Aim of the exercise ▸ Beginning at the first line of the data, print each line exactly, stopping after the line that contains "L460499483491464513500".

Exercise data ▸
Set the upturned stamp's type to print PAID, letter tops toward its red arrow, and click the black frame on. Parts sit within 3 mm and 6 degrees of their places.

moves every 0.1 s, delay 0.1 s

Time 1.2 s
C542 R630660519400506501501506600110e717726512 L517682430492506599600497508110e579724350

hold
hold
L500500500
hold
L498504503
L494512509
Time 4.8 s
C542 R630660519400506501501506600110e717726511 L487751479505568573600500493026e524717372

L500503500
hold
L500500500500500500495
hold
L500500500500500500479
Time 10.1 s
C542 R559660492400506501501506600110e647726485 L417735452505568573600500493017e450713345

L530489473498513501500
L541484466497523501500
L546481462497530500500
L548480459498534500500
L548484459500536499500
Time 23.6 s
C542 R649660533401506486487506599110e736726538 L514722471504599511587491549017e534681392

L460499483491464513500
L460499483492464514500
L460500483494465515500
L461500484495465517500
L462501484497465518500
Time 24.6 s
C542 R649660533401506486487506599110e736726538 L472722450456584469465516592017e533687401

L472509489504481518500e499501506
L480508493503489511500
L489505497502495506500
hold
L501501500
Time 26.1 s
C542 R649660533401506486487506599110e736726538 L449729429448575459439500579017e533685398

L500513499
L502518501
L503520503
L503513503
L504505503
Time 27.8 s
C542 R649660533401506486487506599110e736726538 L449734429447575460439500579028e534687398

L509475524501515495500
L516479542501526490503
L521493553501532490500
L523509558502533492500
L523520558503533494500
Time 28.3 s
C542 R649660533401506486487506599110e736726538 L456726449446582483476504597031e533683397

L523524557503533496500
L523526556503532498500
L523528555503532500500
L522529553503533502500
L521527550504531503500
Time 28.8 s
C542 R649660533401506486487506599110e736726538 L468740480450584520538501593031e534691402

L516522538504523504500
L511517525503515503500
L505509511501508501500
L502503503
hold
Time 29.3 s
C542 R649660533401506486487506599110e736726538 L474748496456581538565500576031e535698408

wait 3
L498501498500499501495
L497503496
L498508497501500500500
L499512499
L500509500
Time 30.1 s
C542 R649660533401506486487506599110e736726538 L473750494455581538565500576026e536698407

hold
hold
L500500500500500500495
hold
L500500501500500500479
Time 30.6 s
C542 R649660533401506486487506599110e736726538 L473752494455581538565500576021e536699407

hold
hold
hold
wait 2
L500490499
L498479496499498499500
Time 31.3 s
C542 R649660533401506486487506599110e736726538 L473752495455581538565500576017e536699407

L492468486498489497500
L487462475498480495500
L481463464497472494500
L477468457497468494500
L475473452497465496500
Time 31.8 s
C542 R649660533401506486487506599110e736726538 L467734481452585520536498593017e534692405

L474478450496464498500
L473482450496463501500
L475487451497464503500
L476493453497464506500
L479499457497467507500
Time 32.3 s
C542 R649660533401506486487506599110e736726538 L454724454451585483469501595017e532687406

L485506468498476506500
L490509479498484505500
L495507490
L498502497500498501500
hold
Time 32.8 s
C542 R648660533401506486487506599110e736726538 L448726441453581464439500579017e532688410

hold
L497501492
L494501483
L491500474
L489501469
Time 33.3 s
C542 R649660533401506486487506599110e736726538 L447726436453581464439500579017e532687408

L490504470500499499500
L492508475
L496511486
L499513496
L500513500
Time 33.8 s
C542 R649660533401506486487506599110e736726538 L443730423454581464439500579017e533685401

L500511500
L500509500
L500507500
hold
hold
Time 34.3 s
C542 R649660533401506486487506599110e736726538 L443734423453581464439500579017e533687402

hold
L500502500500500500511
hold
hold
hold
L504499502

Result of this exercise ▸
Set the upturned stamp's type to print PAID, letter tops toward its red arrow, and click the black frame on. Parts sit within 3 mm and 6 degrees of their places.

moves every 0.1 s, delay 0.1 s

Time 1.2 s
C542 R630660519400506501501506600110e717726512 L517682430492506599600497508110e579724350

hold
hold
L500500500
hold
L498504503
L494512509
Time 4.8 s
C542 R630660519400506501501506600110e717726511 L487751479505568573600500493026e524717372

L500503500
hold
L500500500500500500495
hold
L500500500500500500479
Time 10.1 s
C542 R559660492400506501501506600110e647726485 L417735452505568573600500493017e450713345

L530489473498513501500
L541484466497523501500
L546481462497530500500
L548480459498534500500
L548484459500536499500
Time 23.6 s
C542 R649660533401506486487506599110e736726538 L514722471504599511587491549017e534681392

L460499483491464513500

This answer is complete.